I don't currently have many events in there as I'm working on other aspects, but I do have a whole gaggle of stuff to add when it's ready to go.

Off to Baypiggies. I'm not prepared and I hope they don't shoot me....

Yesterday was power failure day -- at least three. The upstream didn't have backup power on their routers either. Losers.

So I brought my box home, leaving me to struggle with non-authoritative DNS and trying to fix DNS for 16 domains I do primary DNS for as well as notify everyone I don't.

When I moved the box home, I separated the apache/mail box from the DNS box. Had I known the trouble this was going to cause, I probably wouldn't have done it, but...

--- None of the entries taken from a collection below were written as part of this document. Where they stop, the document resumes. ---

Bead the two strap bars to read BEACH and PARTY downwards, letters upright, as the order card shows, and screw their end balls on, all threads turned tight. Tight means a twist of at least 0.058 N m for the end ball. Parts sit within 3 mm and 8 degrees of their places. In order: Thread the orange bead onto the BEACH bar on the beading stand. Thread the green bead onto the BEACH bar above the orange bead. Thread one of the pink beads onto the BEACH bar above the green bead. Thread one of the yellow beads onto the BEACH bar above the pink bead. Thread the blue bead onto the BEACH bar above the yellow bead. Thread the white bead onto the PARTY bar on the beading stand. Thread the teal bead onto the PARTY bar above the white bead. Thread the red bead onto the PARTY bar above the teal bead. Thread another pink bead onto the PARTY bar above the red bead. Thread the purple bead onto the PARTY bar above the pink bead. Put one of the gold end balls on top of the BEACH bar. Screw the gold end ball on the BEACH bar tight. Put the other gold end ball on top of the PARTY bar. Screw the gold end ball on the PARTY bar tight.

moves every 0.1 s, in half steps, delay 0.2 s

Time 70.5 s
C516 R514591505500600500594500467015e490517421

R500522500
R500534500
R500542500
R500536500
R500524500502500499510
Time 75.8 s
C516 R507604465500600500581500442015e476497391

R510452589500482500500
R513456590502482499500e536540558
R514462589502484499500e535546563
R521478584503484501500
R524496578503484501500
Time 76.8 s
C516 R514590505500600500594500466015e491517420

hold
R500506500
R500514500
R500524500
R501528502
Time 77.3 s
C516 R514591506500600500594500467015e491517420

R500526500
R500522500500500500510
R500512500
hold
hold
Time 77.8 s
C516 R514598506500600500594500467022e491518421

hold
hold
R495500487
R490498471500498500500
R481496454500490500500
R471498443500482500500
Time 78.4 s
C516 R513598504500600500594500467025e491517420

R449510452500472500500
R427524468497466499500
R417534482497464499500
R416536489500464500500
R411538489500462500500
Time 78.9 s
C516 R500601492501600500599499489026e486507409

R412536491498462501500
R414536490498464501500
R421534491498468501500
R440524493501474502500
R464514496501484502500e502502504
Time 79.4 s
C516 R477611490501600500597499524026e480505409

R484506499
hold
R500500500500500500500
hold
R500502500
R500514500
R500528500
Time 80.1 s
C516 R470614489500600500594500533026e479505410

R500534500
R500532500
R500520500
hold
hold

There is also no reverse DNS for my boxes, which is causing sendmail to have "issues."

All this was made to work with the magic duct tape of name service, /etc/hosts. Grr.

Stock Prices

Stock prices are fickle things. The one really good thing, which Seth didn't consider, is that the low stock prices are a GOOD thing in hiring new people. After all, their stock options will be inexpensive. So, those people looking to move to a public Linux company, now's the time.

Stress

Stress makes one tired. Rick had been quietly watching as I'd been exhausted, weekend after weekend, this last one not being much different. I think it's from being in "crisis mode" on the job for several months. I'm not completely convinced this is the cause though.

That said, there's good crisis and there's bad crisis. Good crisis is the kind where something suddenly happens and everyone pitches in and they become more of a team for having done so.

Bad crisis, which this is, is never being able to be in NON-crisis mode, so one is always responding to stressors. Rather than building teams, it tears them apart. There's never anything to be on top of. There's never action, only reaction.

It gets really old really fast.

Weekend

Spent it decompressing mostly. I read all three of the existing Harry Potter books, knit some, spun some, and did no coding whatsoever, mostly because my eye was bothering me again (another sign of stress?). Reading a hardback book with large type was about as much eye activity as I could muster.